Никитин громко хмыкнул и сказал, оглаживая ладонью густую, длинную бороду:

— А дальше… Дальше отверзлась алчная пасть Тайной канцелярии. Простерлись к нам кровожадные лапы самого генерал-адъютанта Ушакова. У него-то давно все было налажено. У него мастерская что надо! — струмент всякого рода пыточный наготове. А пытчик Андрей Иваныч — ого-го! Все предусмотрел. Он знает средства, что пособляют дознанью; в его канцелярии — целый набор: подымали на пялы, чтоб шкура не ссохлась, вывертывали лопатки, гладили по спине раскаленным утюгом, кололи под ногти иглами, били кнутом. Скучать не давали.

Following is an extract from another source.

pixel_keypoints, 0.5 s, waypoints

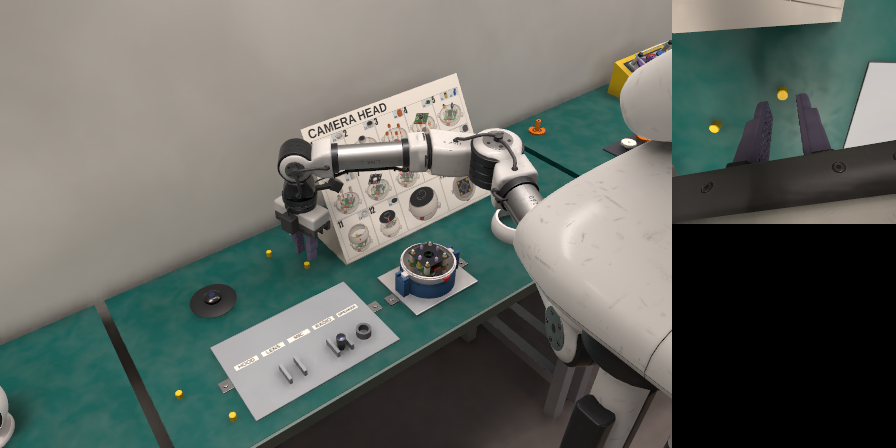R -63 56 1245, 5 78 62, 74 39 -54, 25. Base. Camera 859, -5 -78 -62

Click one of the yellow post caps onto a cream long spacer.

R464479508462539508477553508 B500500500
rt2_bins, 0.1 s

Самые жестокие испытания Ушаков проводил самолично. Так у них было заведено. Он опасался, что помощники его не столь искусны и беспощадны, как надобно. И еще он помнил строгое наставленье Феофана Прокоповича: "Ты, любезный, бесперечь старайся! А я тебя в благороднейшее сословие введу. Графом сделаю. Надобно повычистить всех сверчков изо всех уголов: хватит им посвистывать. А я матери нашей императрице донесу, как ты ее трудами своими утешаешь…"

И Ушаков старался. И утешал. И от его утешения кости трещали. Видать, он катом еще в матерней утробе сформовался. Мучить человека, чинить ему страданье, истязать было для него вроде любимого занятия.

Дело наше велось под непосредственным наблюдением Остермана и Прокоповича. Они обо всем докладывали императрице. Именно она-то, а не кто другой, указала Семену Андреевичу Салтыкову: взять живописца Романа Никитина под караул, осмотреть все бумаги и письма и тут же донести. Когда сам начальник Конторы розыскных дел явился к нам домой, я понял: труба наше дело! Конец!

Ивану (к тому времени его, как и меня, взяли) успели сломать на дыбе плечевые кости… Лютый зверь был Ушаков, чтоб ему в гробу перевернуться, господи помилуй! Так и вижу его дьявольские толстые брови — одна выше другой. Кривой нос, сбитый на правый бок, тонкие, злые, поджатые губы. И глаза его помню — белые, с помрачненным взглядом. У людей таких глаз не бывает.